Lestaurtinib was mentioned as one of two oncology drugs being developed by Cephalon in a 2007 U.S. Securities and Exchange Commission (SEC) report. According to this report, in addition to holding patent applications involving methods of treatment, formulations, and polymorphs of lestaurtinib, Cephalon held a composition of matter patent for lestaurtinib in the United States that would expire in 2008. In 2006, the U.S. FDA granted lestaurtinib orphan drug status for the treatment of AML, reflecting the significant need but minimal market for treatment of AML. In the wake of preliminary failing results for the Phase III clinical trial involving Lestaurtinib, Cephalon founder and CEO Frank Baldino, Ph.D., issued the following statement in 2009:

We made a significant financial investment in this pioneering effort to develop lestaurtinib for this molecularly targeted patient population with a poor prognosis and few treatment options.
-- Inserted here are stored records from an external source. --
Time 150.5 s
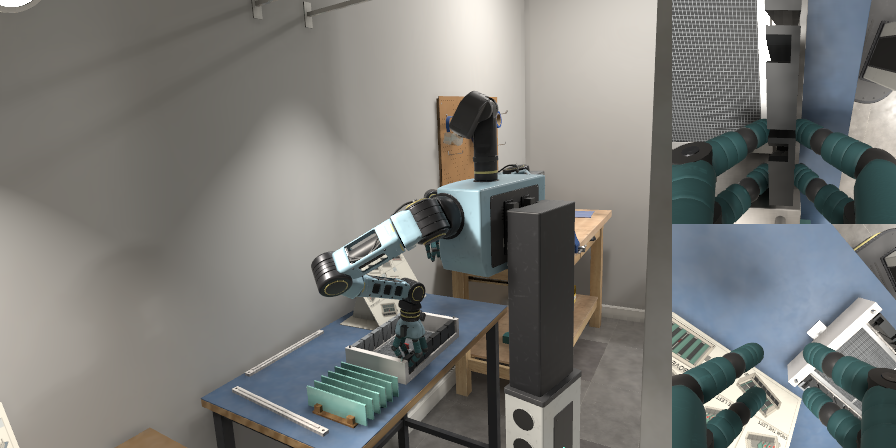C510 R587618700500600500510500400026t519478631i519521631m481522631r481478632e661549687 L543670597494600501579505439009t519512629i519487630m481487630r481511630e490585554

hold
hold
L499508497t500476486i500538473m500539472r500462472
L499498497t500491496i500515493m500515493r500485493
Patients with life-threatening diseases need companies like Cephalon to make that investment and take that risk if we are to improve patient outcomes and the overall cost of healthcare.

In 2011, Cephalon was acquired by Teva Pharmaceutical Industries (NASDAQ: TEVA) for $6.8 billion in cash, making Cephalon a wholly owned subsidiary of Teva. This acquisition was in line with Teva’s vision to expand their branded and specialty drug offerings, more than doubling branded drug sales to a value of $7 billion. In their 2011 annual SEC report, Teva did not include lestaurtinib in a listing of major oncology drugs in their pipeline.

A significant number of patents are related to lestaurtinib. A Google patent search yields 1,278 patents involving lestaurtinib, 6 of which include lestaurtinib in the title and 8 of which are assigned to Cephalon. 2,017 patents involve CEP-701, none of which include CEP-701 in the title and 8 of which are assigned to Cephalon. 13,666 patents are related to FLT3 inhibitors, 7 of which include FLT3 inhibition in the title and 3 of which are assigned to Cephalon. FLT3 inhibitors currently undergoing clinical trials for AML include sorafenib, midostaurin, and quizartinib.